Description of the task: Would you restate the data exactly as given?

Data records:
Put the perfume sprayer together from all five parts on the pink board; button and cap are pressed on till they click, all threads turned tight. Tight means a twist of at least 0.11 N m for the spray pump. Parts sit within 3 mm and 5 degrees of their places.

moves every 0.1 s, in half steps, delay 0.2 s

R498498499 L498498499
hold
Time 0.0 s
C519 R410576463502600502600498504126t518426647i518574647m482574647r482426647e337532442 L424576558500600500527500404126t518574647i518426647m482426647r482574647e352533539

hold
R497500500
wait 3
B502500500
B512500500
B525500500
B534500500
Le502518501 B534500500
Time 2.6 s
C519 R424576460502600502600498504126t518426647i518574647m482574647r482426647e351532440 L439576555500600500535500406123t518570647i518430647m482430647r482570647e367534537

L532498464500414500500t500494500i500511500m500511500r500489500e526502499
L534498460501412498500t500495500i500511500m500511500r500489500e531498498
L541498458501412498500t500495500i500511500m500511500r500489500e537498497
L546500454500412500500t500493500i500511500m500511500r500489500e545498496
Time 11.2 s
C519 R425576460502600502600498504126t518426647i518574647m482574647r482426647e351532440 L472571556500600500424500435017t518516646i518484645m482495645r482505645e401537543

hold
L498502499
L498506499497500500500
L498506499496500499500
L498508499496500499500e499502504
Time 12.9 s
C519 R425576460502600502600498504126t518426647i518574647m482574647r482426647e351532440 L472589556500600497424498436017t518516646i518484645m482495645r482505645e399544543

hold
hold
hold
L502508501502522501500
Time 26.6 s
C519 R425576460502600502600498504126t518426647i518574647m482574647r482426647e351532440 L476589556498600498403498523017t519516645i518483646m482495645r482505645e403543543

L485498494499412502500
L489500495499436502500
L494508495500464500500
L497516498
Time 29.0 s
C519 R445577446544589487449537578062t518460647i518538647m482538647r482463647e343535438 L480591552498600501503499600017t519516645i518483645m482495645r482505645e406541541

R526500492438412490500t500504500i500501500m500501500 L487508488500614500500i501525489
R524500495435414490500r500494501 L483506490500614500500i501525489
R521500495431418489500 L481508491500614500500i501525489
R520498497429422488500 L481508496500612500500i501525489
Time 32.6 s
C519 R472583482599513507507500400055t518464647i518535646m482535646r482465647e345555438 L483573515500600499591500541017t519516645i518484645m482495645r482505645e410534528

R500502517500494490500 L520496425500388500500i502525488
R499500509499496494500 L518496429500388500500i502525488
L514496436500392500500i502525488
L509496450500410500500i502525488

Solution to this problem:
Put the perfume sprayer together from all five parts on the pink board; button and cap are pressed on till they click, all threads turned tight. Tight means a twist of at least 0.11 N m for the spray pump. Parts sit within 3 mm and 5 degrees of their places.

moves every 0.1 s, in half steps, delay 0.2 s

R498498499 L498498499
hold
Time 0.0 s
C519 R410576463502600502600498504126t518426647i518574647m482574647r482426647e337532442 L424576558500600500527500404126t518574647i518426647m482426647r482574647e352533539

hold
R497500500
wait 3
B502500500
B512500500
B525500500
B534500500
Le502518501 B534500500
Time 2.6 s
C519 R424576460502600502600498504126t518426647i518574647m482574647r482426647e351532440 L439576555500600500535500406123t518570647i518430647m482430647r482570647e367534537

L532498464500414500500t500494500i500511500m500511500r500489500e526502499
L534498460501412498500t500495500i500511500m500511500r500489500e531498498
L541498458501412498500t500495500i500511500m500511500r500489500e537498497
L546500454500412500500t500493500i500511500m500511500r500489500e545498496
Time 11.2 s
C519 R425576460502600502600498504126t518426647i518574647m482574647r482426647e351532440 L472571556500600500424500435017t518516646i518484645m482495645r482505645e401537543

hold
L498502499
L498506499497500500500
L498506499496500499500
L498508499496500499500e499502504
Time 12.9 s
C519 R425576460502600502600498504126t518426647i518574647m482574647r482426647e351532440 L472589556500600497424498436017t518516646i518484645m482495645r482505645e399544543

hold
hold
hold
L502508501502522501500
Time 26.6 s
C519 R425576460502600502600498504126t518426647i518574647m482574647r482426647e351532440 L476589556498600498403498523017t519516645i518483646m482495645r482505645e403543543

L485498494499412502500
L489500495499436502500
L494508495500464500500
L497516498
Time 29.0 s
C519 R445577446544589487449537578062t518460647i518538647m482538647r482463647e343535438 L480591552498600501503499600017t519516645i518483645m482495645r482505645e406541541

R526500492438412490500t500504500i500501500m500501500 L487508488500614500500i501525489
R524500495435414490500r500494501 L483506490500614500500i501525489
R521500495431418489500 L481508491500614500500i501525489
R520498497429422488500 L481508496500612500500i501525489
Time 32.6 s
C519 R472583482599513507507500400055t518464647i518535646m482535646r482465647e345555438 L483573515500600499591500541017t519516645i518484645m482495645r482505645e410534528

R500502517500494490500 L520496425500388500500i502525488
R499500509499496494500 L518496429500388500500i502525488
L514496436500392500500i502525488
L509496450500410500500i502525488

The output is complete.